Die US-Regierung tut sich schwer im Umgang mit Nordkorea. Ex-Präsident Jimmy Carter rief Obama am Mittwoch in der Washington Post dringend dazu auf, eine neue Strategie zu versuchen und sich nicht zu eng an die südkoreanische Regierung zu binden. Präsident Lee fährt derweil einen scharfen Kurs gegenüber dem Norden.
Statt weiterhin darauf zu bestehen, dass Nordkorea als Vorbedingungen für ernsthafte Verhandlungen sein Atomprogramm vollständig aufgibt, müsste Washington dringend mit Kim direkt über einen Friedensvertrag Verhandeln, forderte Carter. Der Koreakrieg (1950 bis 1953) ist formal nicht beendet, da sich die Gegner damals nur auf einen Waffenstillstand einigen konnten.

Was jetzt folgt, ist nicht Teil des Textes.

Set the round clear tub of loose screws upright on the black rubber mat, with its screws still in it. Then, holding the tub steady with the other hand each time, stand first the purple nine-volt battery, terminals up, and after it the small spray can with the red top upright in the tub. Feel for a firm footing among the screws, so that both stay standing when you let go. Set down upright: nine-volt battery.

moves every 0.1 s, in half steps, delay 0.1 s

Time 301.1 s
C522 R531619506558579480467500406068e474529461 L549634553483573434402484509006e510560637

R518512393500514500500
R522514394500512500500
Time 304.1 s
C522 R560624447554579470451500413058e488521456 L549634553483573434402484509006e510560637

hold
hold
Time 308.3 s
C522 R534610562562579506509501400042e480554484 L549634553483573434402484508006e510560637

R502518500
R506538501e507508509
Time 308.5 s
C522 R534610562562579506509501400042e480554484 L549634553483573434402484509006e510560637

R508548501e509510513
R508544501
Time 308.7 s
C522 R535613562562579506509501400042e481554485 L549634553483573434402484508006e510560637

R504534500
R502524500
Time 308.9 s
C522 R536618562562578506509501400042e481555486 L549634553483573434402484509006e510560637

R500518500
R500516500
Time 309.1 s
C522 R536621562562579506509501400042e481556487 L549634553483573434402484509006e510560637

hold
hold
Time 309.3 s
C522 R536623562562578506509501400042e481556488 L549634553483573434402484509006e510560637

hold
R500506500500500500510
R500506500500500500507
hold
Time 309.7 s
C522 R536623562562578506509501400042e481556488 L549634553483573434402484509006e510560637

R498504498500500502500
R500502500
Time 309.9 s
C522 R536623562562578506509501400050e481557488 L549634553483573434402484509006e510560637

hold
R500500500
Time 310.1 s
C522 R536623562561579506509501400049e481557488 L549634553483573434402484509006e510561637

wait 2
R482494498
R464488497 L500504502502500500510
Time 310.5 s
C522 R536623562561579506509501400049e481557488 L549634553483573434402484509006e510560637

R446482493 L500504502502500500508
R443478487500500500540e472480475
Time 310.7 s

Ähnlich wie Carter argumentieren Korea-Fachleute in China. "Nordkorea macht Druck, zu den Verhandlungen zurückzukehren", erklärte Cui Zhiying von der Tongji-Universität in Schanghai. Cui meint die Sechs-Parteien-Gespräche, die seit fast zwei Jahren unterbrochen sind. An ihnen nehmen außer den beiden Koreas, China und den USA auch Japan und Russland teil. Ziel ist eine atomwaffenfreie Koreanische Halbinsel.
Derweil sondierte der US-Sondergesandte Stephen Boswell die Lage in Peking. Nach einem Treffen mit chinesischen Diplomaten hieß es vage: "Beide Seiten glauben, dass alle Parteien gemeinsame Anstrengungen unternehmen sollten, um die Bedingungen für eine Wiederaufnahme der Sechs-Parteien-Gespräche zu schaffen."
Viele Staaten hoffen, China könnte auf den nordkoreanischen Verbündeten einwirken, sich weniger aggressiv aufzuführen. Doch Pekinger Funktionäre werden nicht müde zu erklären, dass sie "wenig Einfluss" auf die Entscheidungen des Kim-Regimes haben. Bei seinem letzten Besuch in China im August sei Kim von seinem Gastgeber, Staats- und Parteichef Hu Jintao, ermahnt worden, "besser zu kommunizieren", berichteten Hongkonger Zeitungen. Doch auch Peking scheint von der Militäraktion Nordkoreas überrascht worden zu sein.